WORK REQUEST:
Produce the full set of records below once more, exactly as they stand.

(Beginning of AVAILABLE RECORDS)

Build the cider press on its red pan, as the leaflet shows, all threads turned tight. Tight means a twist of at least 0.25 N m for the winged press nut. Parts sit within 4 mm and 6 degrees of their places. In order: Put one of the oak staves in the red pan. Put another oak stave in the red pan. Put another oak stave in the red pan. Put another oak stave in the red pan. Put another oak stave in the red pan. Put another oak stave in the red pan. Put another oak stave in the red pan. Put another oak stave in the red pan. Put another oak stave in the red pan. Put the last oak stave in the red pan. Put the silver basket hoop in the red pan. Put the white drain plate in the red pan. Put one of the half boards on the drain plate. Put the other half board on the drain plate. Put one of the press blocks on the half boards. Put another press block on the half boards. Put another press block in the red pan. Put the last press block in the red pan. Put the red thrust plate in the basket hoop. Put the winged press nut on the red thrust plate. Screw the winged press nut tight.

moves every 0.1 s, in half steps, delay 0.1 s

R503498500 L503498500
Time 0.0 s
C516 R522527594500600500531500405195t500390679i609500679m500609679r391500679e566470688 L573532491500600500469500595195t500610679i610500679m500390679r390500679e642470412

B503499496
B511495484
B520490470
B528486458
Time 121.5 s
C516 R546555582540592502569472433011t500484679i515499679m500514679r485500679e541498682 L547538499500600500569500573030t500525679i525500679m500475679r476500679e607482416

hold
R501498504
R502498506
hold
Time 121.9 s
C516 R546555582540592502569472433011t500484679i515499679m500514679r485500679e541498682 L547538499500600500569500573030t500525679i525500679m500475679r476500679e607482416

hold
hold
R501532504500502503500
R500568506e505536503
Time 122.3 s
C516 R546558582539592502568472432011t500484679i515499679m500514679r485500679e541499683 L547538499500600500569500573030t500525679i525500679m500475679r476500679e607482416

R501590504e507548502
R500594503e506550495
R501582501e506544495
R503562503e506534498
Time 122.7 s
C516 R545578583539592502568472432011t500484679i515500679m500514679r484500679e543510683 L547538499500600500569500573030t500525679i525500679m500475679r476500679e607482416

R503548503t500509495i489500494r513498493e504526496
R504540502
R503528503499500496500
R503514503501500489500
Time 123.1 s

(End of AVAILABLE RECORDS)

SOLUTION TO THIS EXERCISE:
Build the cider press on its red pan, as the leaflet shows, all threads turned tight. Tight means a twist of at least 0.25 N m for the winged press nut. Parts sit within 4 mm and 6 degrees of their places. In order: Put one of the oak staves in the red pan. Put another oak stave in the red pan. Put another oak stave in the red pan. Put another oak stave in the red pan. Put another oak stave in the red pan. Put another oak stave in the red pan. Put another oak stave in the red pan. Put another oak stave in the red pan. Put another oak stave in the red pan. Put the last oak stave in the red pan. Put the silver basket hoop in the red pan. Put the white drain plate in the red pan. Put one of the half boards on the drain plate. Put the other half board on the drain plate. Put one of the press blocks on the half boards. Put another press block on the half boards. Put another press block in the red pan. Put the last press block in the red pan. Put the red thrust plate in the basket hoop. Put the winged press nut on the red thrust plate. Screw the winged press nut tight.

moves every 0.1 s, in half steps, delay 0.1 s

R503498500 L503498500
Time 0.0 s
C516 R522527594500600500531500405195t500390679i609500679m500609679r391500679e566470688 L573532491500600500469500595195t500610679i610500679m500390679r390500679e642470412

B503499496
B511495484
B520490470
B528486458
Time 121.5 s
C516 R546555582540592502569472433011t500484679i515499679m500514679r485500679e541498682 L547538499500600500569500573030t500525679i525500679m500475679r476500679e607482416

hold
R501498504
R502498506
hold
Time 121.9 s
C516 R546555582540592502569472433011t500484679i515499679m500514679r485500679e541498682 L547538499500600500569500573030t500525679i525500679m500475679r476500679e607482416

hold
hold
R501532504500502503500
R500568506e505536503
Time 122.3 s
C516 R546558582539592502568472432011t500484679i515499679m500514679r485500679e541499683 L547538499500600500569500573030t500525679i525500679m500475679r476500679e607482416

R501590504e507548502
R500594503e506550495
R501582501e506544495
R503562503e506534498
Time 122.7 s
C516 R545578583539592502568472432011t500484679i515500679m500514679r484500679e543510683 L547538499500600500569500573030t500525679i525500679m500475679r476500679e607482416

R503548503t500509495i489500494r513498493e504526496
R504540502
R503528503499500496500
R503514503501500489500
Time 123.1 s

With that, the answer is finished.